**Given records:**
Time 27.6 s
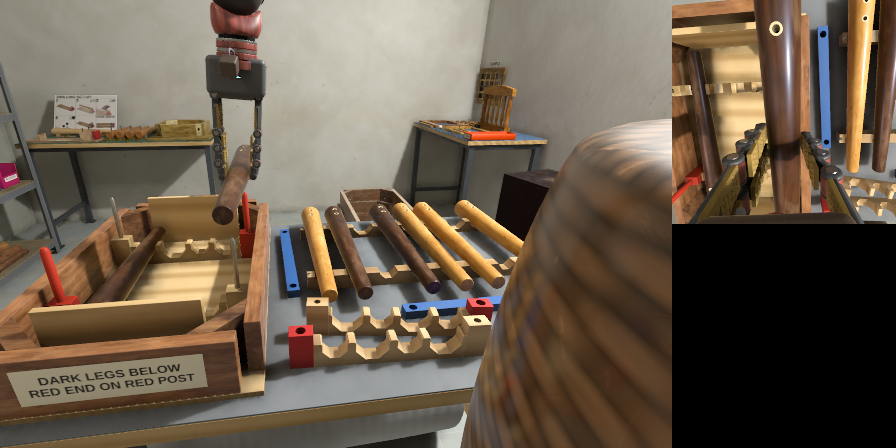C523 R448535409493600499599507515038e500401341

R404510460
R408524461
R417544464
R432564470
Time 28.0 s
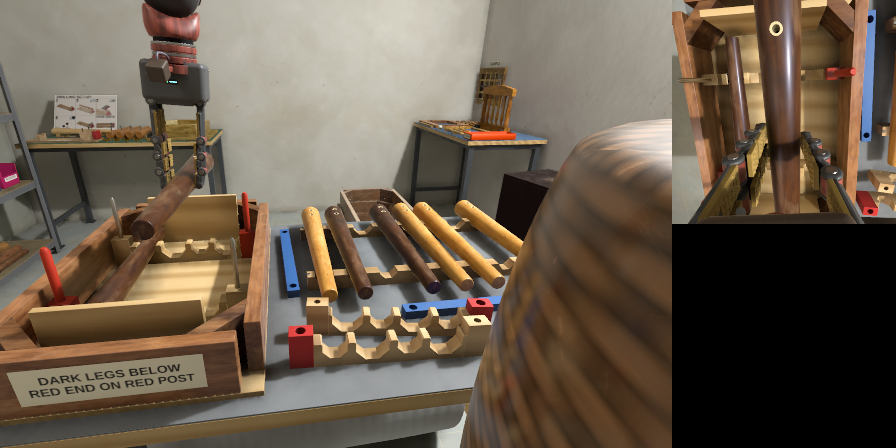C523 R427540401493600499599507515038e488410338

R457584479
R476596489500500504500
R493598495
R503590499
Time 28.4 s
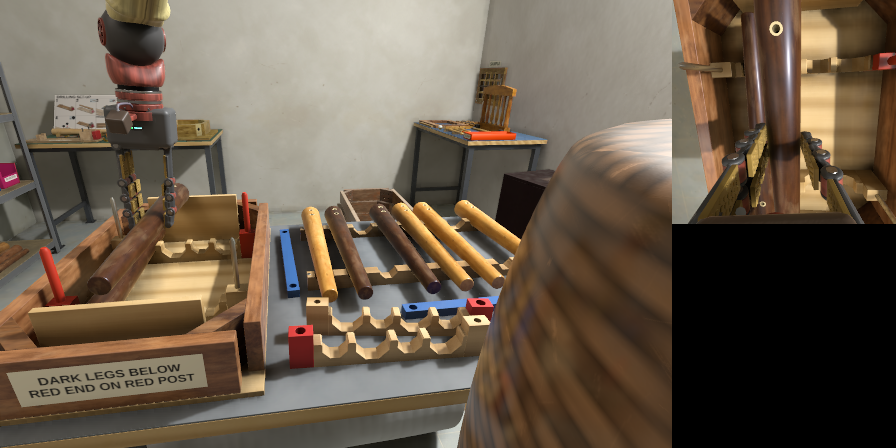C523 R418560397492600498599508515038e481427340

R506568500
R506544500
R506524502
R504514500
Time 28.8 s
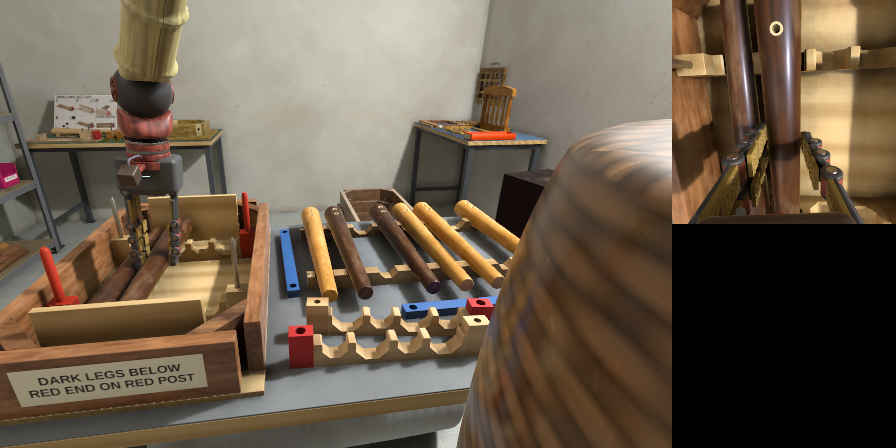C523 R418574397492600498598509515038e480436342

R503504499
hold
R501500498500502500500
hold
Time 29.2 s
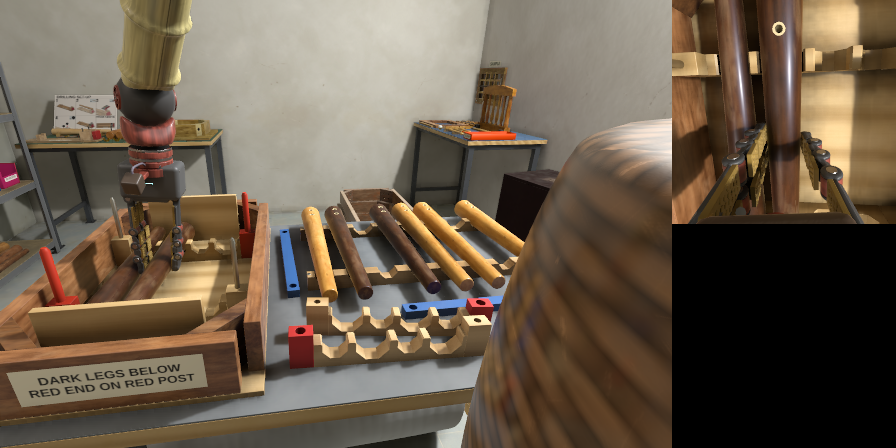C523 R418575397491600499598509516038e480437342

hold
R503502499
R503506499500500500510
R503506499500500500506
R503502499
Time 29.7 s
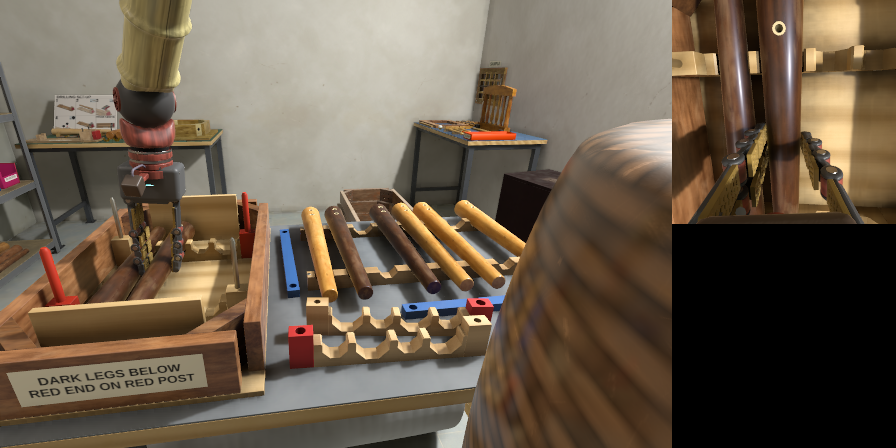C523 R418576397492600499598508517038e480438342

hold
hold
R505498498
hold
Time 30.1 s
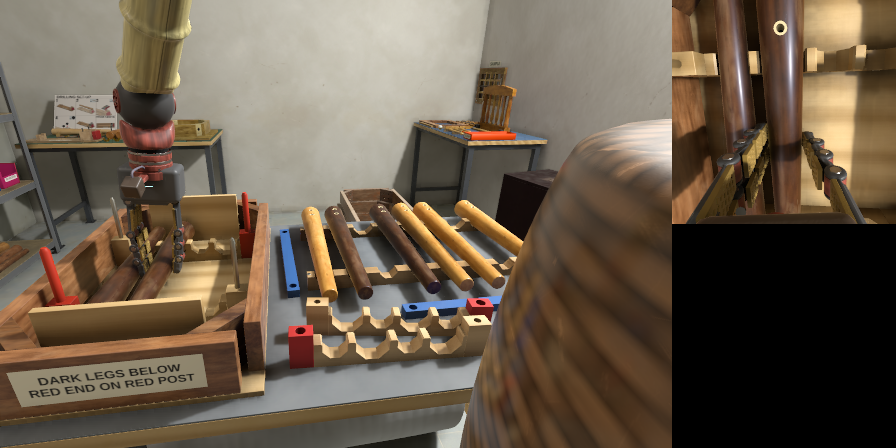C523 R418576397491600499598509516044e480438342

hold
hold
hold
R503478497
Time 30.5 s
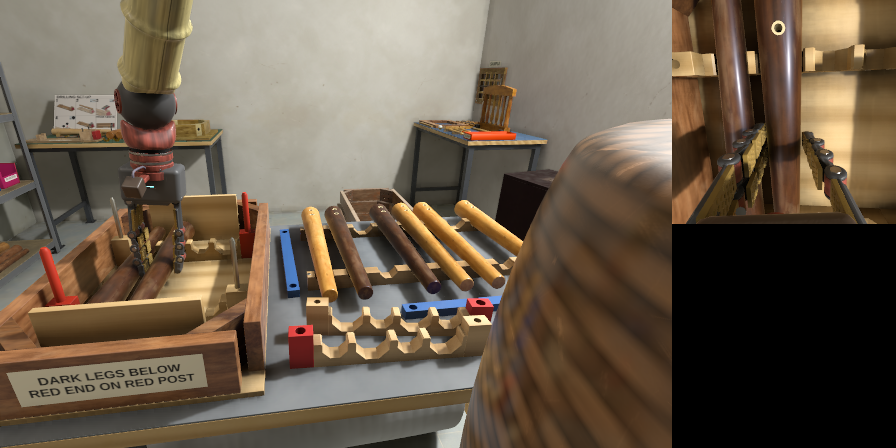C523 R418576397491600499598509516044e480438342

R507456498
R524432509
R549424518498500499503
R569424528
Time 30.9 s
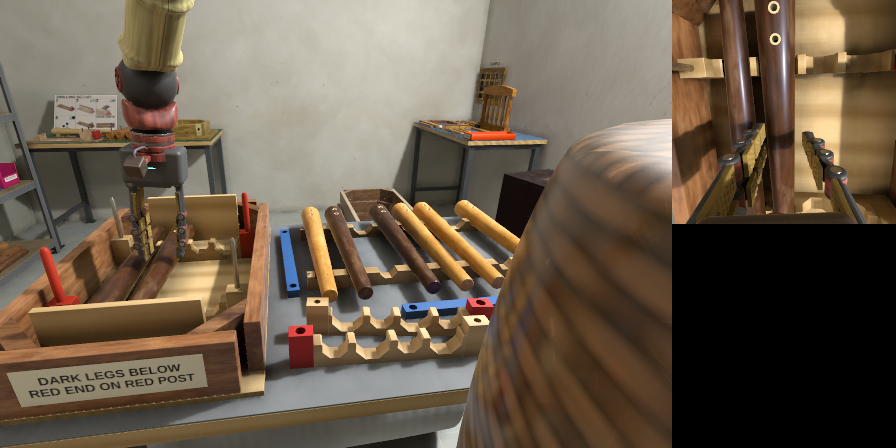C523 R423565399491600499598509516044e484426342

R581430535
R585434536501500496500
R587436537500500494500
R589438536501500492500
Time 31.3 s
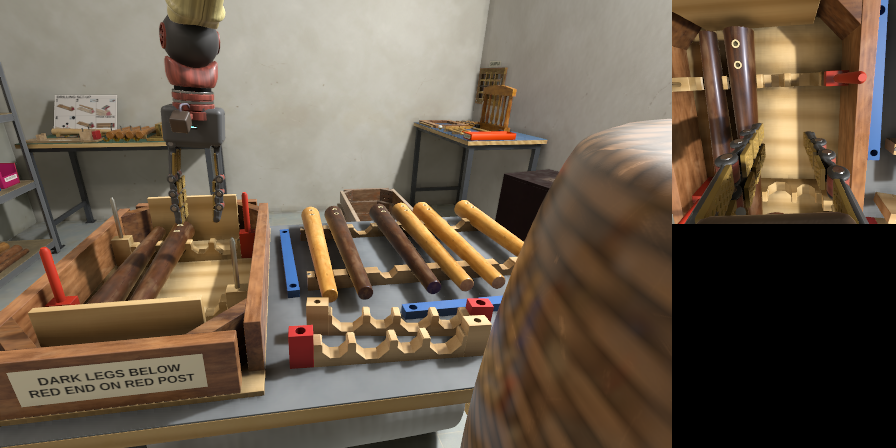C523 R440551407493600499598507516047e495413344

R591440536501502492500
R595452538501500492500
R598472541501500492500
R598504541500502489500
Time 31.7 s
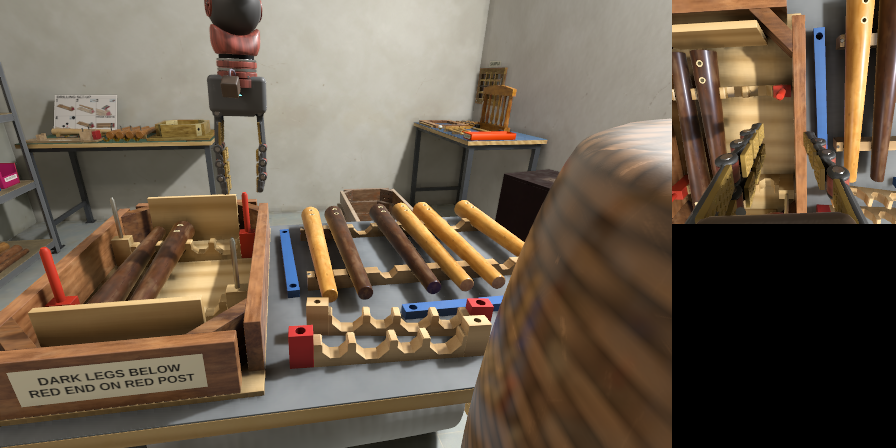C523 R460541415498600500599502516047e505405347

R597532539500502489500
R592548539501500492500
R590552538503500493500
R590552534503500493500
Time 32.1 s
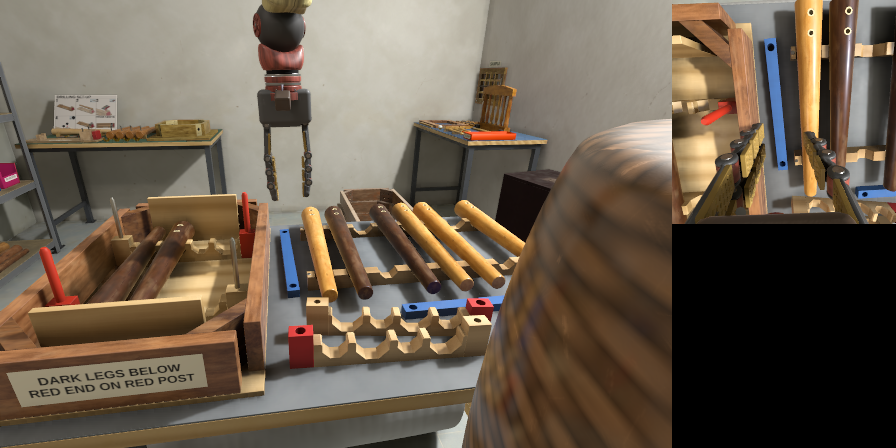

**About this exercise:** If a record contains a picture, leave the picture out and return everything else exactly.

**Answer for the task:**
Time 27.6 s
C523 R448535409493600499599507515038e500401341

R404510460
R408524461
R417544464
R432564470
Time 28.0 s
C523 R427540401493600499599507515038e488410338

R457584479
R476596489500500504500
R493598495
R503590499
Time 28.4 s
C523 R418560397492600498599508515038e481427340

R506568500
R506544500
R506524502
R504514500
Time 28.8 s
C523 R418574397492600498598509515038e480436342

R503504499
hold
R501500498500502500500
hold
Time 29.2 s
C523 R418575397491600499598509516038e480437342

hold
R503502499
R503506499500500500510
R503506499500500500506
R503502499
Time 29.7 s
C523 R418576397492600499598508517038e480438342

hold
hold
R505498498
hold
Time 30.1 s
C523 R418576397491600499598509516044e480438342

hold
hold
hold
R503478497
Time 30.5 s
C523 R418576397491600499598509516044e480438342

R507456498
R524432509
R549424518498500499503
R569424528
Time 30.9 s
C523 R423565399491600499598509516044e484426342

R581430535
R585434536501500496500
R587436537500500494500
R589438536501500492500
Time 31.3 s
C523 R440551407493600499598507516047e495413344

R591440536501502492500
R595452538501500492500
R598472541501500492500
R598504541500502489500
Time 31.7 s
C523 R460541415498600500599502516047e505405347

R597532539500502489500
R592548539501500492500
R590552538503500493500
R590552534503500493500
Time 32.1 s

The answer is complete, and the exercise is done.